Oh, Tuhan, sesuatu yang buruk pasti telah terjadi padanya, karena untuk pertama kalinya, Arabella merasakan sebuah dorongan kuat untuk mendekatkan tubuhnya pada sosok yang mengangkatnya.
"Kau baik-baik saja, Belle?"
Lincoln Brooks. Bahkan di tengah situasinya yang seperti ini, Arabella masih bisa mengenali wajah dan suara pria itu.
Arabella mengangkat tangan dan mencengkeram pakaian Lincoln, menuruti instingnya untuk mendekatkan tubuh mereka. Pikirannya memintanya untuk berhenti, untuk mengambil kendali dirinya, tapi tubuhnya berteriak bahwa ia membutuhkan sentuhan ini.
"P-please," rintih Arabella. Ia tidak mengerti apa yang ia minta namun berharap bahwa pria itu tahu dan bisa membantunya lepas dari penderitaan ini.
Oh, yes, this definitely tortures. Craving for something that you have no idea of and thinking you might die if you lose that touch.
"Shh..., kau ada dalam pengaruh obat perangsang, Belle."
Obat perangsang? Itukah yang terjadi padanya?
"Iya, Belle, that's what happening right now."
Arabella tidak tahu bahwa ia menyuarakan pikirannya secara lantang hingga Lincoln menjawabnya. Memandang pria itu, Arabella menerima tatapan...kasihan? Arabella tidak tahu. Yang ia tahu adalah, akhirnya ia mengerti kenapa tubuhnya terasa terbakar dan jantungnya berpacu cepat.
Oh, Tuhan, apakah ini artinya Lincoln akan memanfaatkan situasi ini, atau pria itu datang untuk membantunya? Pikirannya langsung memikirkan seribu satu skenario yang bisa saja terjadi pada dirinya saat ini. Tapi ia masih ingat bahwa bukan Lincoln yang membawanya ke sini.
Arabella mencoba untuk berpikir jernih dan mengambil keputusan tepat, namun sial baginya, sepertinya pikirannya kalah dengan keinginan badaniahnya. Tidak peduli sewaras apapun pikirannya, tangannya malah semakin erat mencengkeram baju Lincoln dan ia membenamkan wajahnya pada dada pria itu.
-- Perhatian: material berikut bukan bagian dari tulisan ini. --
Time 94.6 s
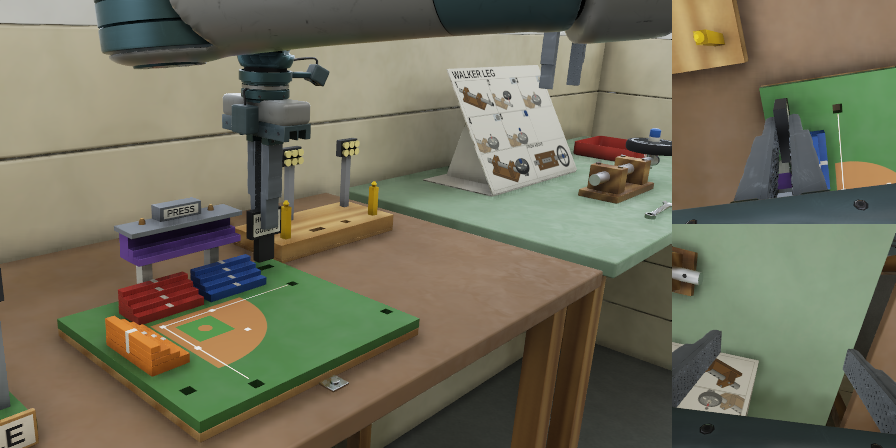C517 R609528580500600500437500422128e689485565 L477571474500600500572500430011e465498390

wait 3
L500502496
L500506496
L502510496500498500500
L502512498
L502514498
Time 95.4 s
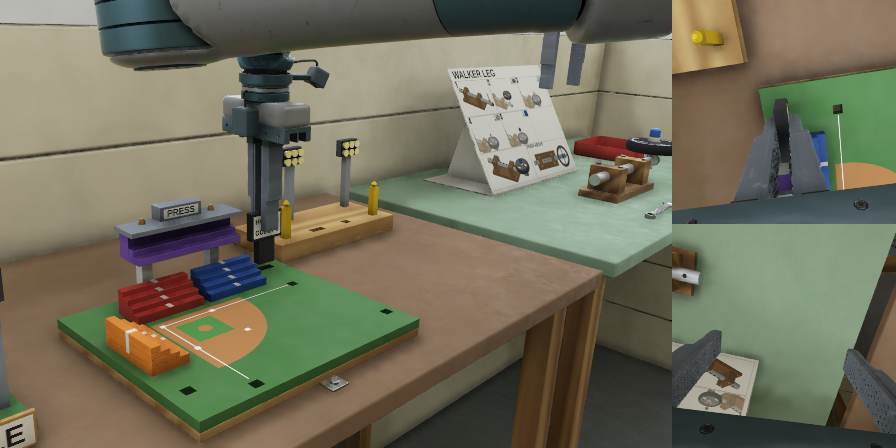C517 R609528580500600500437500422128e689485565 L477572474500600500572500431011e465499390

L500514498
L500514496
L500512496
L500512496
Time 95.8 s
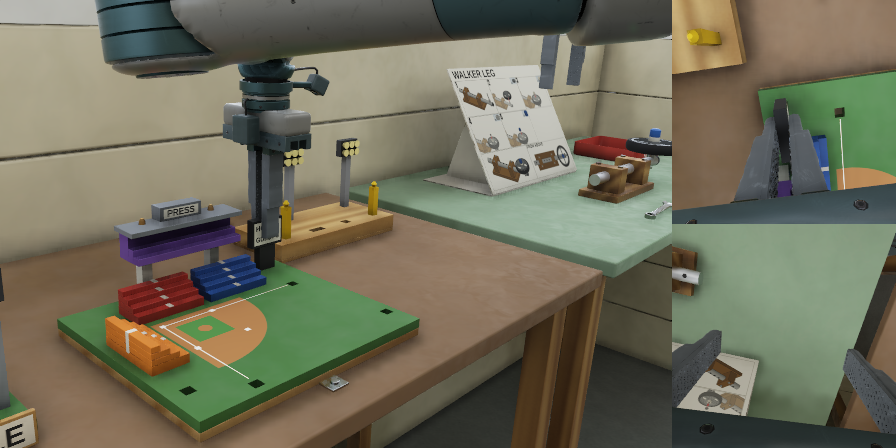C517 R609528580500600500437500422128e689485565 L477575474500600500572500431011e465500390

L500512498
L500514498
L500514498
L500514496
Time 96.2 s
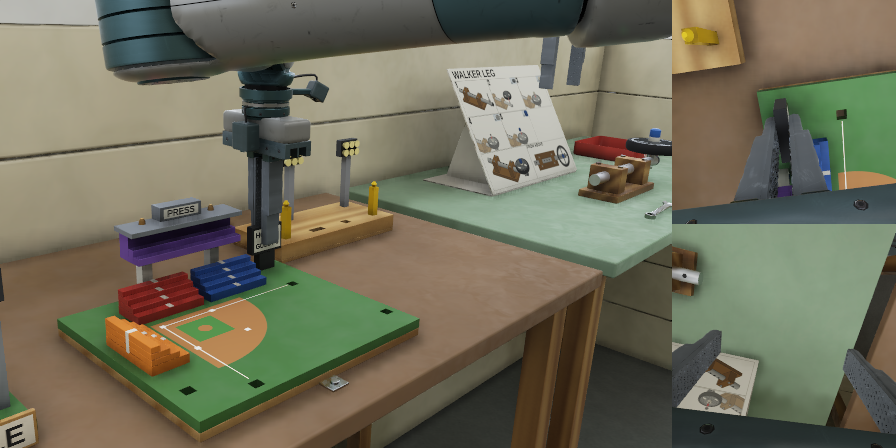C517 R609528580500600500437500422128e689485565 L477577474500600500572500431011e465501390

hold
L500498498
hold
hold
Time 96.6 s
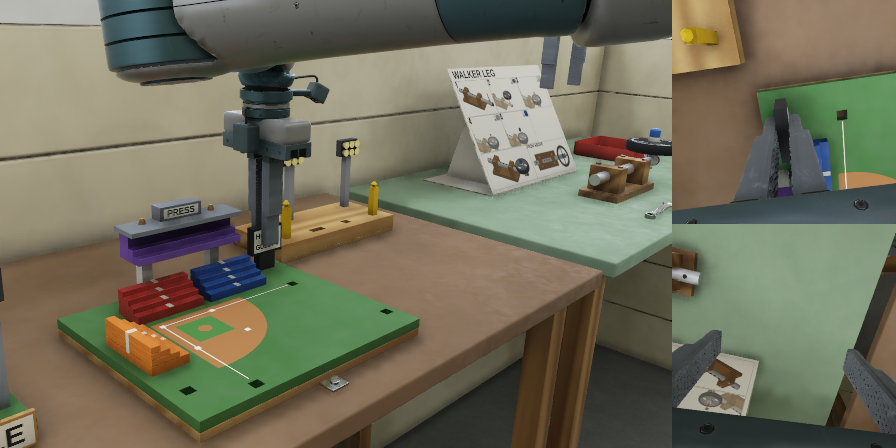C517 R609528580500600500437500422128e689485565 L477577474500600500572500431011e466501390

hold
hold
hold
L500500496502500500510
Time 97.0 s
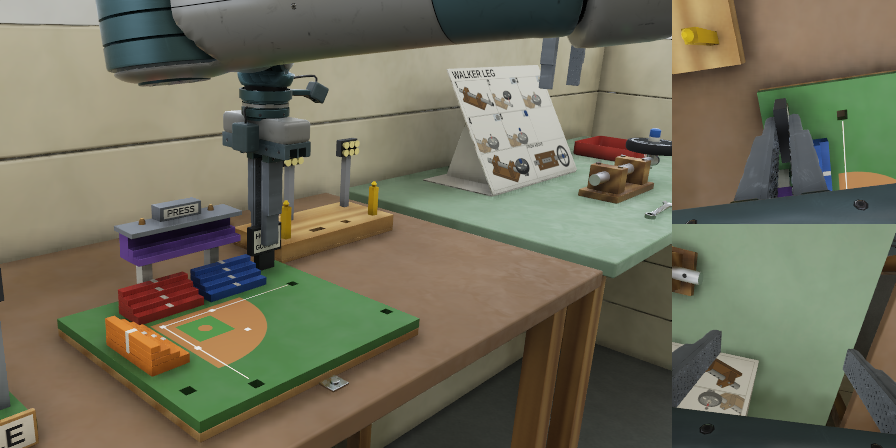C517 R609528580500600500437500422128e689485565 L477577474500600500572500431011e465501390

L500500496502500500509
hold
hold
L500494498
"Please, help me...," pintanya lirih. Ia mulai bergerak merangkak ke atas pangkuan Lincoln, berharap dapat merekatkan tubuh mereka dari ujung kepala hingga kaki. Tangannya bahkan sudah mulai melingkari punggung Lincoln, merasakan bagaimana tubuhnya bereaksi atas kemaskulinan Lincoln.
Lincoln dengan sigap menahan kedua lengannya, sedikit mendorongnya menjauh. "Belle," ucapnya dengan nada penuh peringatan.
"A-aku, aku membutuhkan...sesuatu...," ujar Arabella.
Arabella tidak tahu dari mana datangnya pikiran yang ia miliki sekarang, tapi ia berharap bahwa Lincoln lebih dari sekedar menyentuh lengannya saja. Ia ingin merasakan Lincoln menyentuh bagian tubuhnya yang lain, bagian yang Arabella tidak dapat ucapkan tanpa merasa malu.
KAMU SEDANG MEMBACA
Good Girl Gone Bad [TMS #2]
Romance[ON GOING] Copyright © 2017 | Anave Tj | All Rights Reserved No part of this publication may be reproduced, stored in a retrieval system or transmitted in any form or by any means, mechanical, electronic, photocopying, recording or otherwise without...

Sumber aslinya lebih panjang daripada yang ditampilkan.